Factory Reset and first boot up
Now that you have installed a custom ROM on your device, and probably Gapps and Magisk as well, it’s time to perform one final step.
You need to do a Factory Reset. To do this, tap on Wipe and swipe to confirm where it says Swipe to Factory Reset. You will get a prompt to reconfirm that you want to format the data. Type “yes” and tap Okay on the keypad.

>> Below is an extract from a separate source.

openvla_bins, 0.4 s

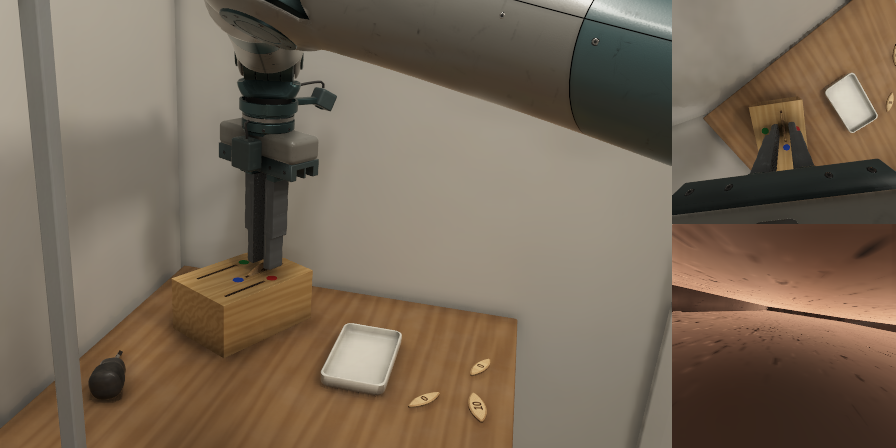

Wipe > Swipe to Factory Reset
Note that this is not a mandatory step. However, I would recommend doing this as it completely cleans up your internal storage before the first boot up.
Once the Factory Reset is done, simply tap on Reboot.
Your device will now start booting into Android and you will be greeted by its bootanimation of the custom ROM.
From here on, you won’t need any guidance. Just perform the usual setup such as setting up your Google account, WiFi, etc. Note that this setup process depends on whether you have installed Gapps or not, so don’t be surprised if you directly land on the Android home screen without any initial setup.
That’s it, enjoy the custom ROM experience!
Now that you’ve reached the end of the tutorial, I really hope you’ve succeeded in what you started without any hiccups. I have tried to write this tutorial keeping in mind the absolute beginners. Yet, if there are things I can improve, I would be glad to hear about them.